Sequence-structure-function relationships in human visual photopigments

人类视觉感光色素中的序列-结构-功能关系

• 批准号: 10813692
• 负责人: Jagdish Suresh Patel
• 金额: $ 15.66万
• 依托单位: UNIVERSITY OF IDAHO
• 依托单位国家: 美国
• 财政年份: 2015
• 资助国家: 美国
• 起止时间: 2015-03-15 至 2025-06-30
• 项目状态: 未结题
• 来源: https://reporter.nih.gov/project-details/10813692
• 关键词: 3-Dimensional; Amino Acid Sequence; Amino Acids; Chemicals; Color Visions; Complex; Data; Data Set; Development; Disease; Electronics; Engineering; Foundations; Genome; Goals; Homology Modeling; Human; Impairment; Lead; Machine Learning; Modeling; Molecular; Molecular Conformation; Mutation; Opsin; Pathologic; Phototransduction; Pigments; Population; Process; Property; Proteins; Quantum Mechanics; Research; Retinal Cone; Retinal Pigments; Running; Series; Statistical Models; Structure; Structure-Activity Relationship; Testing; Therapeutic; Vertebrate Photoreceptors; Vision; Visual; chromophore; computational pipelines; disease-causing mutation; improved; machine learning pipeline; molecular dynamics; molecular mechanics; molecular modeling; novel; novel strategies; optogenetics; phenome; predictive modeling; simulation; targeted treatment

Amino acid mutations in human visual pigments can impair color vision or lead to diseases such as degenerative blinding condition.
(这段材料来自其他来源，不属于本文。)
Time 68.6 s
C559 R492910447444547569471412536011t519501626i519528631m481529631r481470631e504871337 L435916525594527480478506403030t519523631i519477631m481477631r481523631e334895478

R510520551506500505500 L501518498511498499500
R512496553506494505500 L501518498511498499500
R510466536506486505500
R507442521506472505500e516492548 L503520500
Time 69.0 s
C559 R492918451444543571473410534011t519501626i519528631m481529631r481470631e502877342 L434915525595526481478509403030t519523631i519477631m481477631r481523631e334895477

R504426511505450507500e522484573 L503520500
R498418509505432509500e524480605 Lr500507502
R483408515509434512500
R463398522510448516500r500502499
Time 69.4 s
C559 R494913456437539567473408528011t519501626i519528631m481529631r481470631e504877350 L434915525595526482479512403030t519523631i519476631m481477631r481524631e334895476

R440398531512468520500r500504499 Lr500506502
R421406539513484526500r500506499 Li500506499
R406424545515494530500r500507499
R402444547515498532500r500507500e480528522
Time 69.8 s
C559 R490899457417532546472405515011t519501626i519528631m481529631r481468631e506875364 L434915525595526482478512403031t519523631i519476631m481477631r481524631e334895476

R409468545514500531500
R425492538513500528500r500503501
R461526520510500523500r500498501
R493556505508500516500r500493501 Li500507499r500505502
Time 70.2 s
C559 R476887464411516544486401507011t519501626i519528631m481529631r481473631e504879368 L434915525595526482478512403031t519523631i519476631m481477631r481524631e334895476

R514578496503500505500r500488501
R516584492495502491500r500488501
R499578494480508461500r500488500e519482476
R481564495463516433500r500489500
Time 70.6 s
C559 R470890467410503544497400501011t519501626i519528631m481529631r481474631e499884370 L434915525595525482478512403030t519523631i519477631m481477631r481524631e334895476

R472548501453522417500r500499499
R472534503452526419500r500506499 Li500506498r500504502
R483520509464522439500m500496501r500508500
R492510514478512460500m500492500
Human vision requires that these pigments, consisting of a chromophore and associated opsin protein, have distinct peak spectral sensitivities in separate rod and cone photoreceptor populations. Peak spectral sensitivity is determined by the chromophore type and the amino acid sequence of the opsin. Understanding how a single mutation in the opsin protein can lead to anomalous visual function and disease would assist the development of molecular-level therapeutic strategies. Such an understanding is currently not available. The proposed research has an overarching goal of developing novel molecular-level therapeutic strategies to treat human vision deficiencies by unraveling the mysteries of the phototransduction cycle using state-of-the-art modeling approaches. The goal of the proposed research is to build on our molecular modeling framework to develop and test an automated computational pipeline to estimate peak spectral sensitivity for Rh1 rod opsins and use it to elucidate mechanisms for disease-associated mutations. In Aim 1, we will build a machine-learning-based pipeline, which will utilize homology modeling and molecular dynamics simulation, for accurately predicting peak spectral sensitivity from opsin amino acid sequence data. Aim 2 will employ mixed quantum mechanics / molecular mechanics simulations to elucidate molecular mechanisms of spectral shift and improve the pipeline. In Aim 3, we will use the pipeline to determine molecular mechanisms for anomalous visual functions. The proposed research has the potential for high impact in the field of human vision because it will provide a predictive modeling approach for visual pigments, that has remained elusive for decades. This new genome-to-phenome understanding of the molecular function of visual pigments will pave the way for novel strategies to engineer pigments suitable for optogenetics, or to develop targeted therapeutic strategies.

人类视觉色素中的氨基酸突变会损害色觉或导致退行性失明等疾病。人类视觉要求这些由发色团和相关视蛋白组成的色素在不同的视杆和视锥光感受器群体中具有不同的峰值光谱灵敏度。峰值光谱灵敏度由发色团类型和视蛋白的氨基酸序列决定。了解视蛋白的单一突变如何导致视觉功能异常和疾病将有助于分子水平治疗策略的开发。目前还没有这样的理解。拟议研究的总体目标是开发新的分子水平治疗策略，通过使用最先进的建模方法解开光转导周期的奥秘来治疗人类视力缺陷。拟议研究的目标是建立在我们的分子建模框架的基础上，开发和测试自动化计算管道，以估计 Rh1 杆视蛋白的峰值光谱灵敏度，并用它来阐明疾病相关突变的机制。在目标 1 中，我们将构建一个基于机器学习的管道，它将利用同源建模和分子动力学模拟，根据视蛋白氨基酸序列数据准确预测峰值光谱灵敏度。目标 2 将采用混合量子力学/分子力学模拟来阐明光谱偏移的分子机制并改进管道。在目标 3 中，我们将使用该流程来确定异常视觉功能的分子机制。拟议的研究可能会对人类视觉领域产生重大影响，因为它将提供一种视觉色素的预测建模方法，而这种方法几十年来一直难以捉摸。这种对视色素分子功能的从基因组到表型的新理解将为设计适合光遗传学的色素或开发有针对性的治疗策略的新策略铺平道路。